Revenue concentration and stretched receivables cycle
The company has signed long term PPA (25 Years) to supply its entire power to MSEDCL. Thus, any dispute or weakening of the credit profile of the off-taker puts MSPCL under serious counter party risk. Further, the receivables include the contractual accumulated receivables with respect to Late Payment Surcharge (LPS) until FY2023 of Rs 14,842 Cr. Till FY2018 both MSPCL and MSEDCL were recording same amount of LPS. However, since FY2019 MSEDCL retrospectively revised the amount of the late payment surcharge by changing the methodology wherein the payments were first adjusted towards principal dues instead of LPS. As a result of the same, there is a huge difference between the LPS amount recorded by MSPCL and MSEDCL. However, under LPS scheme 22 MSPCL has been receiving Rs. 287.52 Cr. monthly from MSEDCL towards the LPS. This has although improved company's receivable during FY2023, the same still stood high.

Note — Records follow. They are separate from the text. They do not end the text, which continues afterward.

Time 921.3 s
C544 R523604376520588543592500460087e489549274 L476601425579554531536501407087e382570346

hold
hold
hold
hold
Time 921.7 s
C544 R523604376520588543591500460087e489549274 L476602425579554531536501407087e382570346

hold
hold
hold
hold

The outstanding balance stood at Rs 25,947 Cr as on March 31, 2023 as against Rs 27,231 Cr as on March 31, 2022 and Rs 24,518 Cr. as on March 31, 2021. Receivable days stood at 329 days in FY2023 against 453 days in FY 2022. With timely receipts of payments under LPS rule 22 liquidity of the company is expected to improve to some extent. Acuité believes timely recovery of the pending LPS along with the recovery of the disputed amount will continue to remain a key rating sensitivity going ahead.